As, once such an article has been found, a user might while reading it also perform electronic search within that article, it might be of advantage if the results of the text recognition are part of the digital document and in fact closely related to the scanned images.
Moreover, as scientific papers often refer to one another, one might which to get from one paper within a digital library to an other just by following hyperlinks. Thus linking should be supported by the document format.

To bring all this wished for functionality together in one document, at Essen we are using the DjVu format, which allows to add a text layer as well as links to an image comparatively easily. For more information on DjVu please see the presentation of L. Vincent "Using DjVu for document compression" or visit www.djvuzone.org.

As an example for such a document please take a look at the following:

W. Feit, J.G. Thompson
Solvability of Groups of Odd Order
(Pacific Journal of Mathematics Vol 13 No 3)

To view this document, you need to have the DjVu browser plugin installed. This can be found at www.lizardtech.com . For the latest plugin versions for Linux or Solaris please visit djvu.sourceforge.net .

A remark on linking mathematical articles

For many mathematical articles (and most of the "more recent") reviews are provided in digital form by review journals (Mathematical Reviews, Zentralblatt). Compared to this, the number of articles actually available in full in digital from is comparatively small. In addition these electronic formats usually are not freely available but require the subscription at some organisation or publisher. Therefore, rather than linking articles directly, we provide links from the list of references of an article to the reviews of the cited articles at MathSciNet (with links to Zentralblatt in preparation).
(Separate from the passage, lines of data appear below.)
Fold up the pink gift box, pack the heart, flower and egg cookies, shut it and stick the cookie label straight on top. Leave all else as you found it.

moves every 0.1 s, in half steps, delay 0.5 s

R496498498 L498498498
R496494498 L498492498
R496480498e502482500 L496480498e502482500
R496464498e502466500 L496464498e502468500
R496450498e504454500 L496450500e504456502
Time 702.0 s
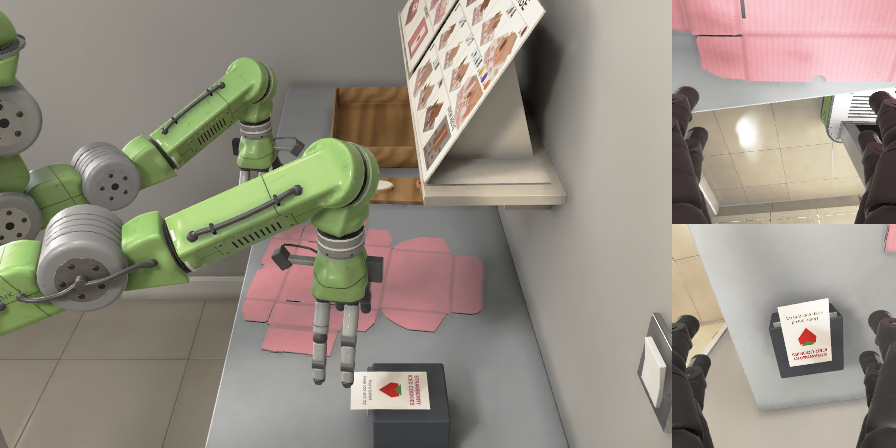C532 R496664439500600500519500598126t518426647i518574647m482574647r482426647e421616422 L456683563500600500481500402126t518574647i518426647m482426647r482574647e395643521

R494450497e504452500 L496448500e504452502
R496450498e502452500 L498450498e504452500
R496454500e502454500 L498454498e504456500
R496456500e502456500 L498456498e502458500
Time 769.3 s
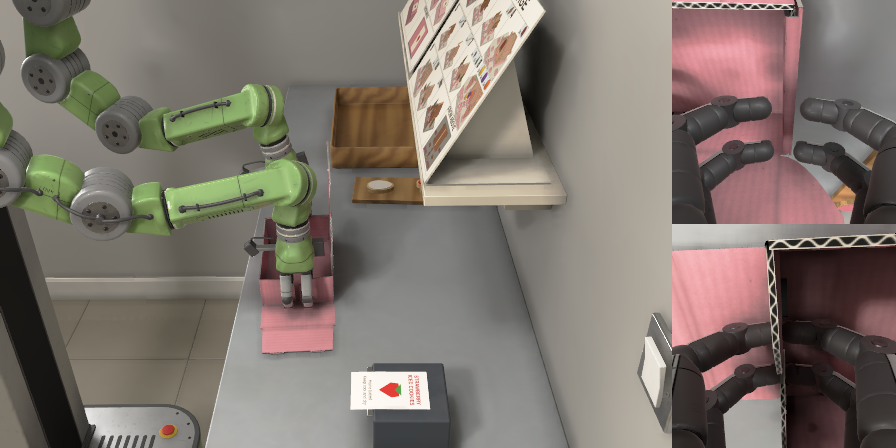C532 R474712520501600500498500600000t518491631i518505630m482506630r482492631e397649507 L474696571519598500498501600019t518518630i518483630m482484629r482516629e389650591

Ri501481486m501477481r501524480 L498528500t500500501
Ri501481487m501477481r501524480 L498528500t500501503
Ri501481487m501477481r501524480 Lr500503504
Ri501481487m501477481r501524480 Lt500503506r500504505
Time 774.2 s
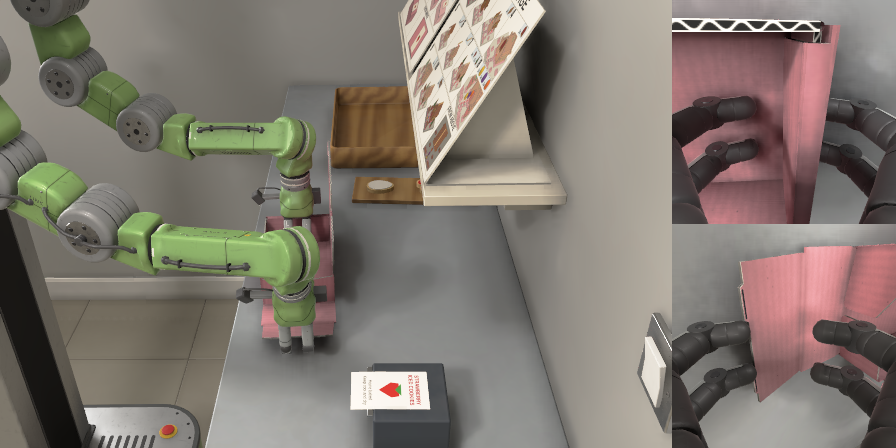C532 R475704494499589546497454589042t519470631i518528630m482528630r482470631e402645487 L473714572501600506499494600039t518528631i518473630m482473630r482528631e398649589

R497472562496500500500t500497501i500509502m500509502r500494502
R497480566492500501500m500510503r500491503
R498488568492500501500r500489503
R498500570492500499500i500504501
Moreover, sometimes from these reviews there is a link to the corresponding full version of the reviewed article.

Please refer to the presentation of M.Kratzer "Automatic reference linking using MR Look UP" on how, staring from OCR on the list of references of an article, this linking can be done automatically.

An Example of linking

This example shows the results of the automated linking process. The image below shows a list of references from a mathematical article (W. Kimmerle, K.W. Roggenkamp, A Sylowlike theorem for for integral group rings of finite solvable groups, Arch. Math. 60). For the cited articles (i.e. not the cited books or manuscripts) the corresponding area of the image contains a link to the review of that article in MathSciNet. (Just move the mouse there and give it a click. When doing so, please take notice, how the reviews are presented in some dialect of (La)Tex, which seems to be perfectly suitable for the mathematical community.)

Treating mathematics ...

As indicated above, OCR systems are used to obtain the from a the scanned images the text contents the allows for searching in the resulting document. As on one hand, mathematical articles tend to contain quite a lot of mathematical notation which on the other hand recent commercial OCR systems have not been designed to deal with, the question arises, of how one should treat mathematical notation in this context.
Let us take a look at some possibilities using the following few lines from the paper of Feit and Thompson cited above as example:

... like text

Of course, we can run our (text) OCR over the whole document, not caring whether it encounters "ordinary" text or mathematical notation, and see, what happens.

The following picture shows (reversed) the areas, the OCR system could assign some meaning, which is almost the whole text.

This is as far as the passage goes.